Companies to conduct own checks on pollution
SOME OF Britain's worst polluters will monitor their own discharges into rivers as part of a shift in surveillance responsibility from the National Rivers Authority to Her Majesty's Inspectorate of Pollution, writes Steve Connor.
The Department of the Environment said the changes already applied to effluent discharges from combustion plants and will be extended over the next four years. Under the new scheme, firms will routinely monitor their own effluent for toxic chemicals.
The pollution inspectorate will carry out random spot checks to verify a company's samples.

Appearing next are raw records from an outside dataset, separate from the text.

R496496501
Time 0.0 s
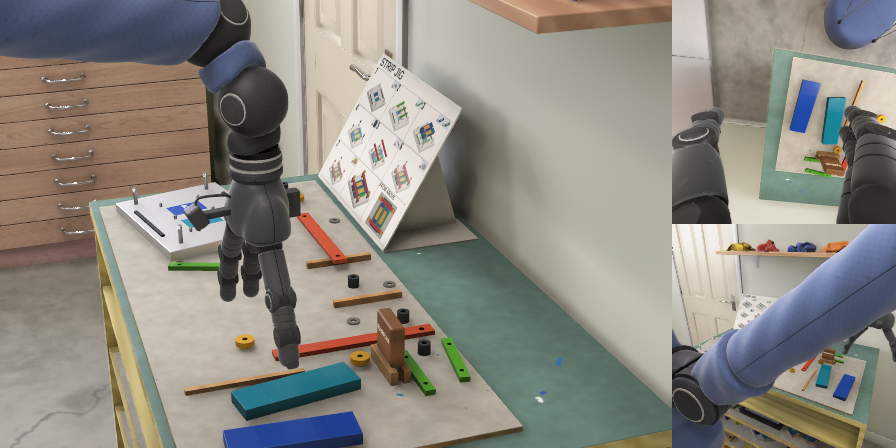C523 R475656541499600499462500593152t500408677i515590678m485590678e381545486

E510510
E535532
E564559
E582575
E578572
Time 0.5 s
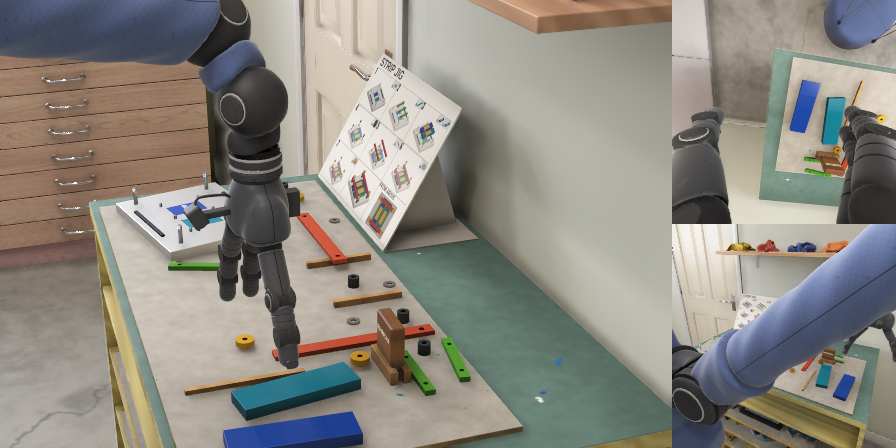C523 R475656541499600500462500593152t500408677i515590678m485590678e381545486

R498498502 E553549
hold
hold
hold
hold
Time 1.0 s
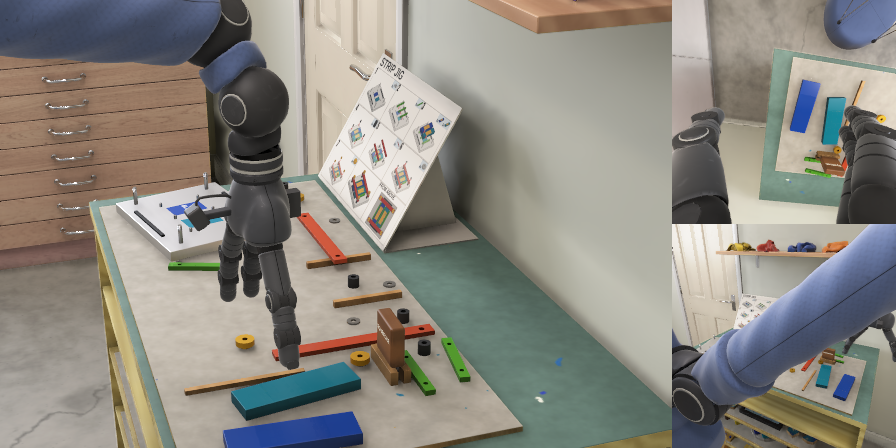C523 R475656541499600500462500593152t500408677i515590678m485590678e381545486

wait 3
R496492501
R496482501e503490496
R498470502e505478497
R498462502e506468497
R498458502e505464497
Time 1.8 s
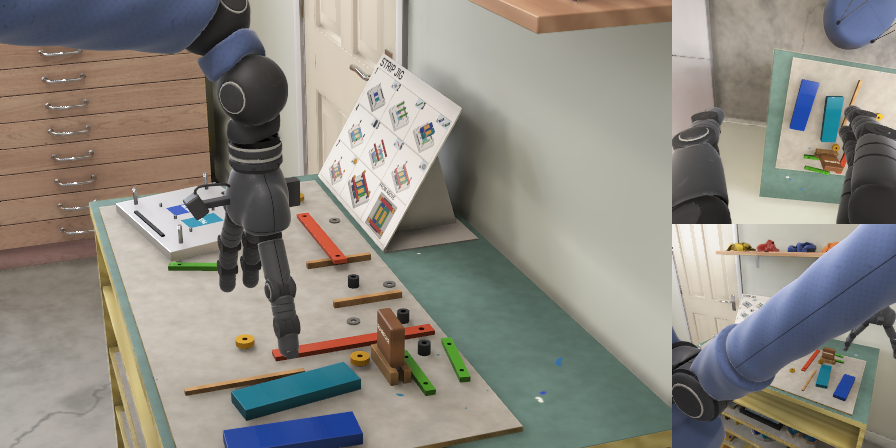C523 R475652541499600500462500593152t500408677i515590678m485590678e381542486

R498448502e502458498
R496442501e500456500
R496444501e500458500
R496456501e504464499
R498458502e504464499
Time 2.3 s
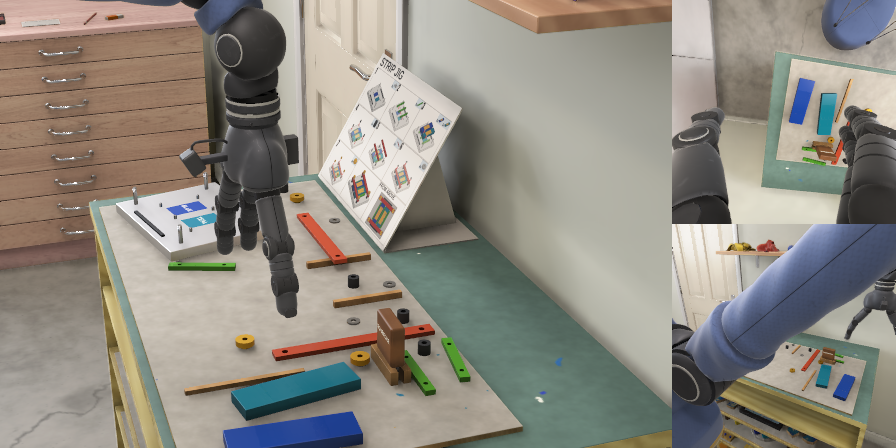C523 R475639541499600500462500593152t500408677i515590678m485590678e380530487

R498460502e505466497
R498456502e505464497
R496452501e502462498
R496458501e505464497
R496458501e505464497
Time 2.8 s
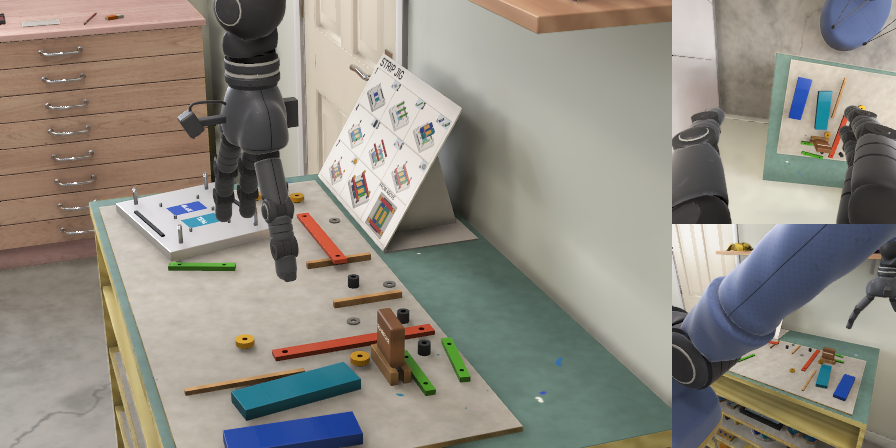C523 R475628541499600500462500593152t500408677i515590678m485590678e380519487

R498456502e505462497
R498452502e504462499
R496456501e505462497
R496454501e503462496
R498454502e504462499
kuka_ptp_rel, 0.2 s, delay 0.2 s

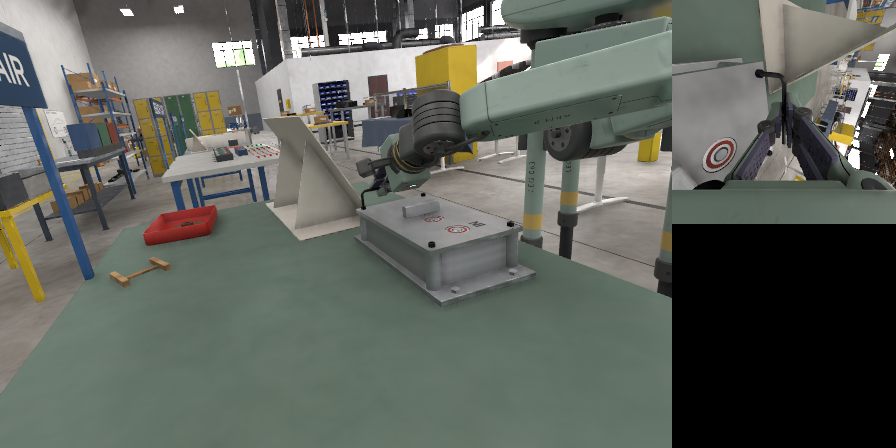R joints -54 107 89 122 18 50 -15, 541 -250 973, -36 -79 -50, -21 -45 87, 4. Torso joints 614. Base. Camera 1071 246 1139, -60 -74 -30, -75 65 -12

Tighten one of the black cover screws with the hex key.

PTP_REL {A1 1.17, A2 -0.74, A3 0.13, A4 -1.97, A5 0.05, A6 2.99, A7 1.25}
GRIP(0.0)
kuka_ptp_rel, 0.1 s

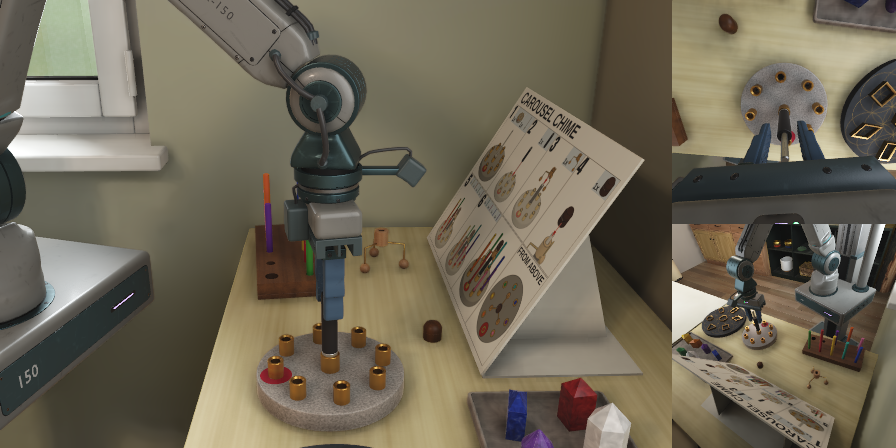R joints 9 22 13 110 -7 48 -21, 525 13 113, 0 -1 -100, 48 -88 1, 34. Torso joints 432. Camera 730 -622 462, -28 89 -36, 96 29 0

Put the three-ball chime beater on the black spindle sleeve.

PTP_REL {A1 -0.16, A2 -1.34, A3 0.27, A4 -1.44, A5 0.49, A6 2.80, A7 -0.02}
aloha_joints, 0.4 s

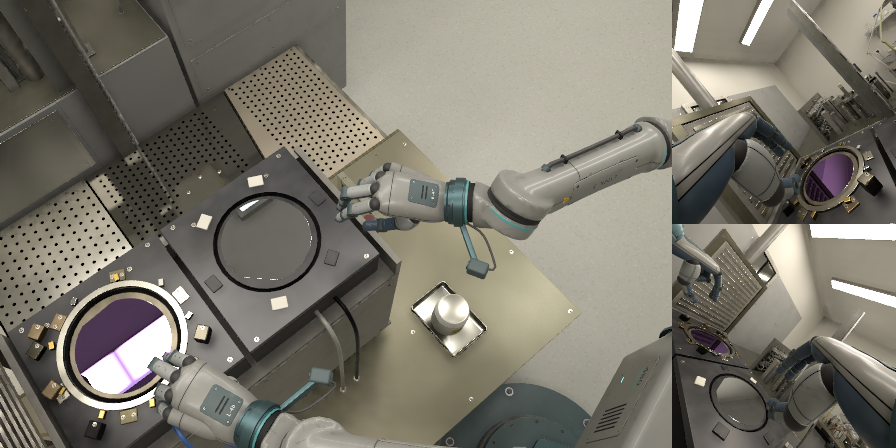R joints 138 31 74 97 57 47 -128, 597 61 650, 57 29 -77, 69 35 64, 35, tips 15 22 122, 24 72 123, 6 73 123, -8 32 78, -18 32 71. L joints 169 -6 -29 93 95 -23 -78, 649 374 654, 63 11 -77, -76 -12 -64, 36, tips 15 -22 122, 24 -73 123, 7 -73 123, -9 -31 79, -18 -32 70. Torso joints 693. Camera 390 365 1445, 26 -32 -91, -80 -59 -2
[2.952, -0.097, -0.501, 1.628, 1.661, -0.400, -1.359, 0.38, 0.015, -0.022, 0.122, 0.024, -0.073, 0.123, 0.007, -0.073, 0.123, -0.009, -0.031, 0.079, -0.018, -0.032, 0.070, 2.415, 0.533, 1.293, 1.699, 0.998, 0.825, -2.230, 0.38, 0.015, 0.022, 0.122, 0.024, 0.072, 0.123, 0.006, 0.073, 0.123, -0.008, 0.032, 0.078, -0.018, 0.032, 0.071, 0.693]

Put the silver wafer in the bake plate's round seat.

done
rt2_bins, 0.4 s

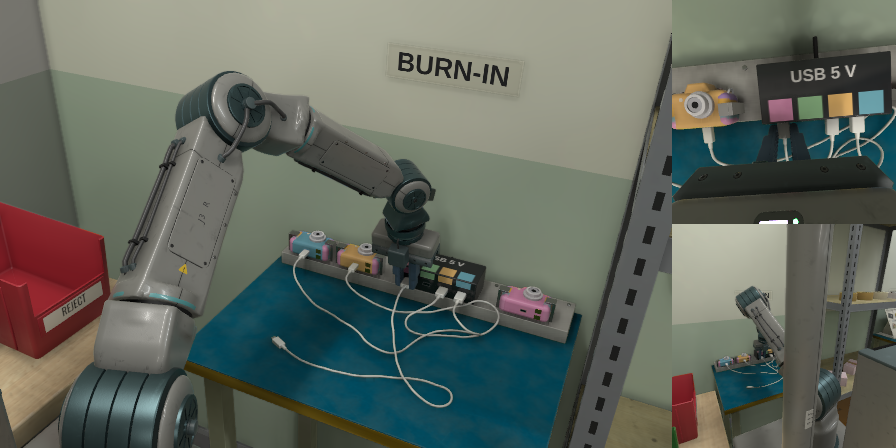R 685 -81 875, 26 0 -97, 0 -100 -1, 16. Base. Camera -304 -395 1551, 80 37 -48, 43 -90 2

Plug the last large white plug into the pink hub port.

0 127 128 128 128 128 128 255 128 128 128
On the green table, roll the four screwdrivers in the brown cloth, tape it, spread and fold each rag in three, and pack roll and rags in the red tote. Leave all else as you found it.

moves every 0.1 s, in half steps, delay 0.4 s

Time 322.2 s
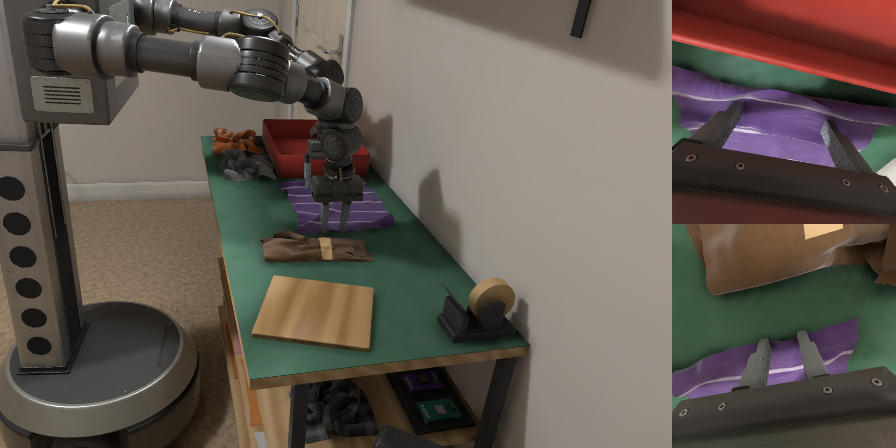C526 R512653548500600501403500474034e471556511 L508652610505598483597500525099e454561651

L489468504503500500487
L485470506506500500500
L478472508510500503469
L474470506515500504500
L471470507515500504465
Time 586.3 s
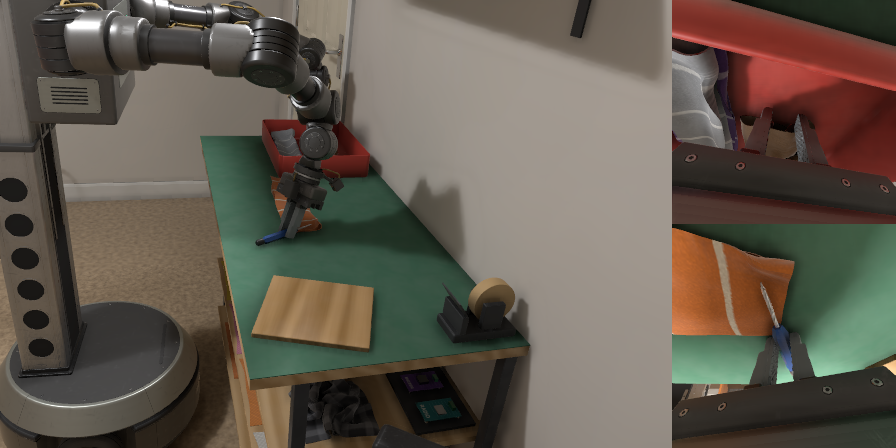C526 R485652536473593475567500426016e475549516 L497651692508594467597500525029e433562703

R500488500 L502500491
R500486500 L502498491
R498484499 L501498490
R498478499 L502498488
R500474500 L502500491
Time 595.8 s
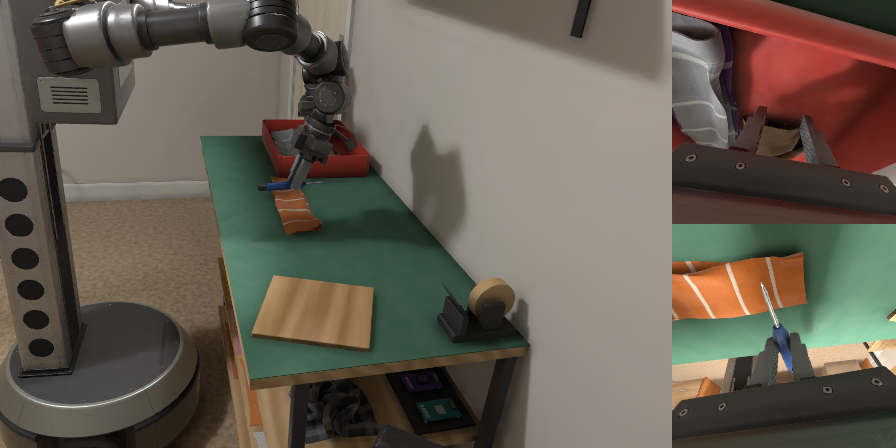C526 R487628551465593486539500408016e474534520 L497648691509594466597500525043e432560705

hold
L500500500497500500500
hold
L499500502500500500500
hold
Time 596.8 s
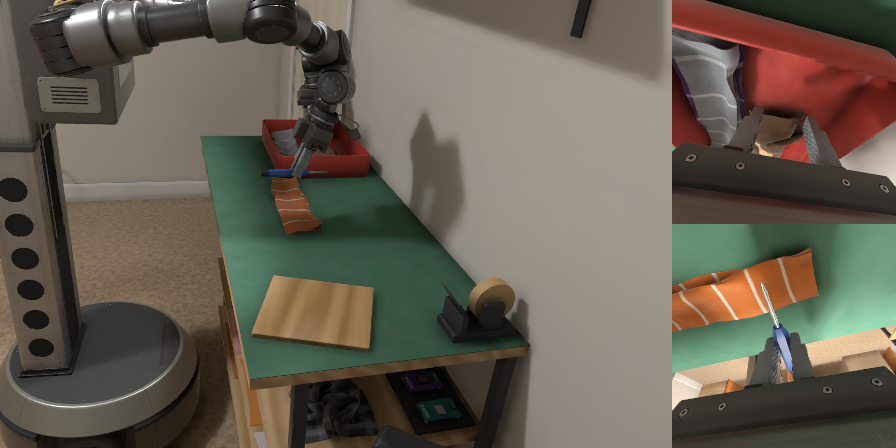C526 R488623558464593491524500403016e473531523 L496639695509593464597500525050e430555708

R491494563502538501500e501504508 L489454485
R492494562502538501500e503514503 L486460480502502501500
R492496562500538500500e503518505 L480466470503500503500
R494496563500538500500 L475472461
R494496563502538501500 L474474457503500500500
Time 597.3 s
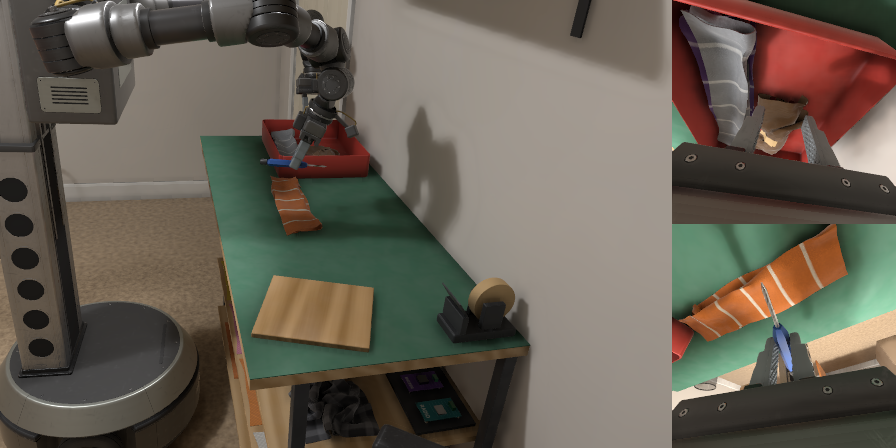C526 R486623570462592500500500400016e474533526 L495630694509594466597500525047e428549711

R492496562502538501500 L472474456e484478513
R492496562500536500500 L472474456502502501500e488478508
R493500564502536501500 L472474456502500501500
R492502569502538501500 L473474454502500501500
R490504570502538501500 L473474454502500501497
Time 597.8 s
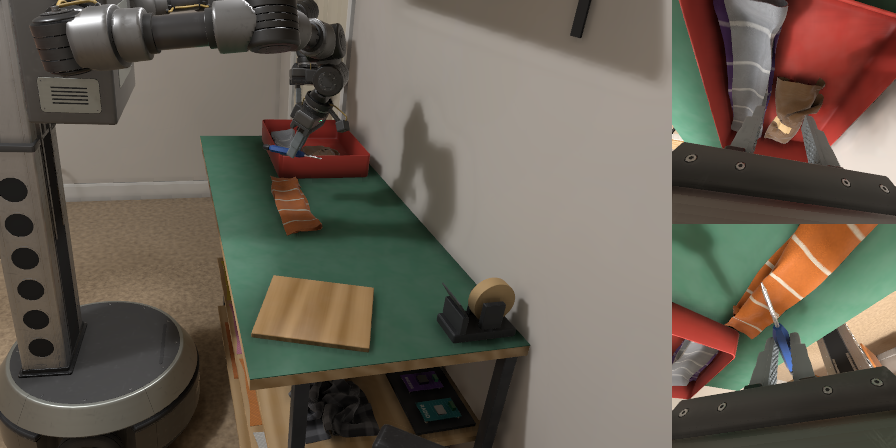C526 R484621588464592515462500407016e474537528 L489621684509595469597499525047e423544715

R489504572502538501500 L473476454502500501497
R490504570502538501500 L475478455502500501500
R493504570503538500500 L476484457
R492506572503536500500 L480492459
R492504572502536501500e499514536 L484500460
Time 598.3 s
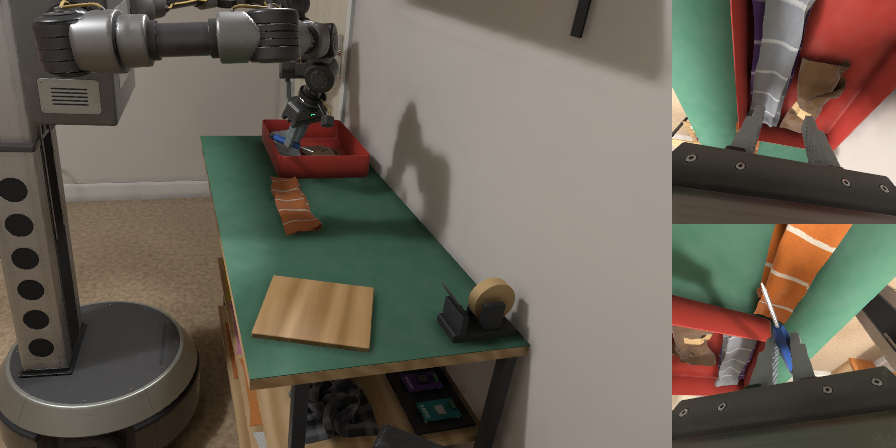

The new measures are part of the Department of the Environment's policy of 'integrated pollution control', where many of the powers of the rivers authority to control and monitor water pollution are transferred to the inspectorate, which has a much smaller monitoring team.
Environmental groups criticised the move because the rivers authority has earned itself a track record in pursuing polluters. It took 282 incidents to court in 1990 and secured convictions in 272 of them. This compares with just nine companies prosecuted by the pollution inspectorate between 1987 and 1991.
Tim Birch, water pollution campaigner at Greenpeace, said: 'The performance of the pollution inspectorate is nothing short of appalling. Asking polluters to police themselves is ridiculous . . . We are now back to a situation where industry is both poacher and gamekeeper.'
A spokeswoman for the Department of the Environment said that the pollution inspectorate would still be the overseeing body for monitoring water discharges.